I had an old and very conservative Poli Sci professor who used to tell us, “Of course your nation is ruled by an elite. Every nation is! The common people only get to sneak in part of their agenda when there is contention in the elite.” Roosevelt did this by forming a coalition with the voters over the heads of the economic royalists. Obama has formed a coalition with the economic royalists over the heads of the voters. Yes, it has produced some results that are much better than the Republicans would have, but I can’t project that we “will have a great record by 2012,” from where we stand now.

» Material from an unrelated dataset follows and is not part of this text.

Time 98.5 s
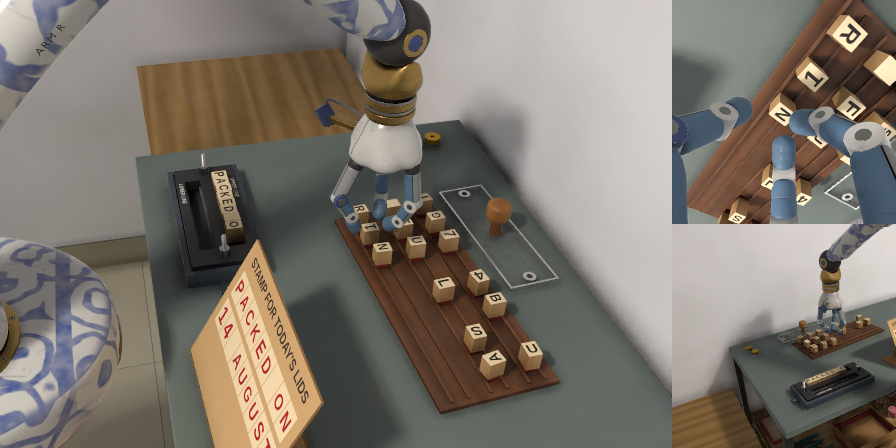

It’s still very much in play.
For that reason, I do very much agree that an absolutely crucial part of building ‘a great record by 2012′ is to turn our fire away from our underachieving Democrats toward the nation’s real enemies: Republican office holders who really don’t care what happens to the nation, the lumpen-fascists, and their abettors in the national media. There’s an election on. Time’s a-wastin’.

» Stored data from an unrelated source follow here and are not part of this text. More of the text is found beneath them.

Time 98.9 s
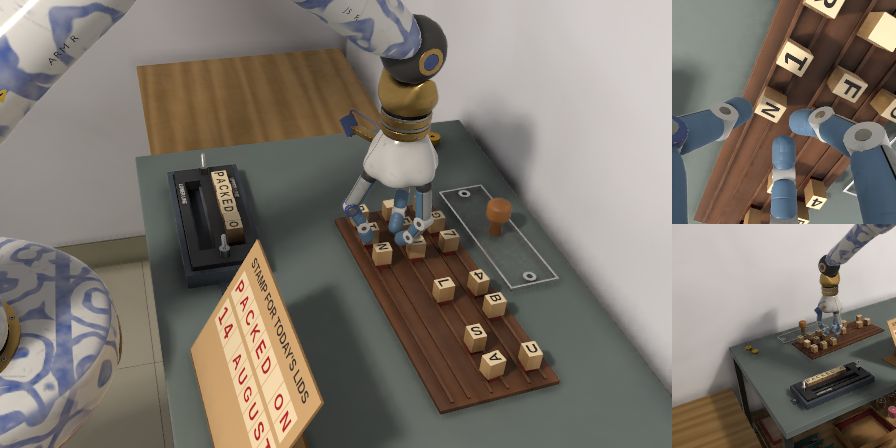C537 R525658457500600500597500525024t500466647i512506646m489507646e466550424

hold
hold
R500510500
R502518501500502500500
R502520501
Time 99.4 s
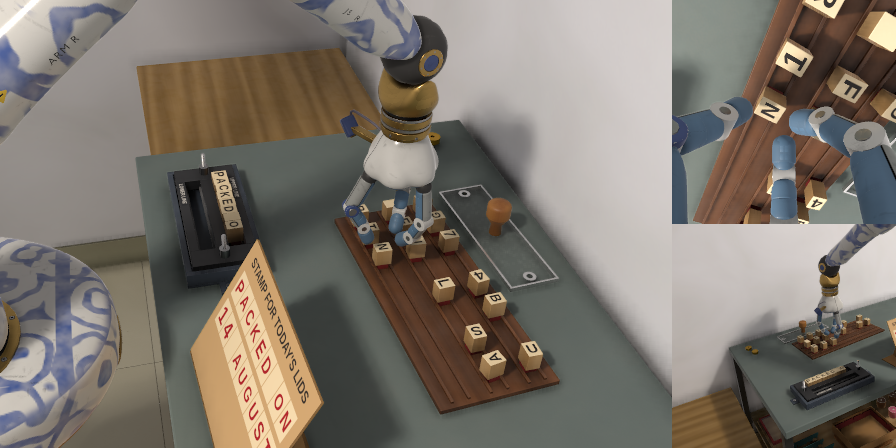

I agree with your conclusion but I think you’re guilty of ahistorical reasoning. FDR charted a center-left course, too. The difference is that, back then, the country (and the world) was being roiled by extreme left-wing agitation. Very few liberals of the time were satisfied with FDR’s domestic or economic program or teams. For just one example, let’s look at who FDR chose for his first Treasury Secretary:
Can’t you hear Jane Hamsher and David Sirota’s heads exploding as the new great hope and supposed liberal president chooses a Republican industrialist to head the Treasury Department?

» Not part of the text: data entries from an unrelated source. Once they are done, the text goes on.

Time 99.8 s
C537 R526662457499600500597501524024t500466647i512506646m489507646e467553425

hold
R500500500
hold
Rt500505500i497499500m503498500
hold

History can play tricks on you. Rich people rule our world, always have, and always will. That’s not the important part of politics. That’s the given under which all political action operates.
Woodlin didn’t come from the stock churners who had just crashed the stock market. He came from the productive sector, which FDR was trying to revive, so everyone could get back to work. Tim Geithner came from precisely the company most responsible for crashing the market.
I have nothing against contrarian appointments – if they accomplish their purpose. FDR’s contrarians were perhaps best exemplified by appointing stock churner Joe Kennedy to head the SEC – setting the fox to guard the henhouse. The difference is that Kennedy did a great job forwarding a center-left agenda of regulation of stock trading. I don’t see any evidence that Geithner has served any useful purpose once his presence stopped the panic on Wall Street. What has he done for me lately?
Geithner doesn’t come from a company. He never worked for Goldman Sachs or any other major financial company. His only private sector experience is his decades-old work for Kissinger Associates.
I agree that he should be replaced, but that was also true of FDR’s first pick for the job.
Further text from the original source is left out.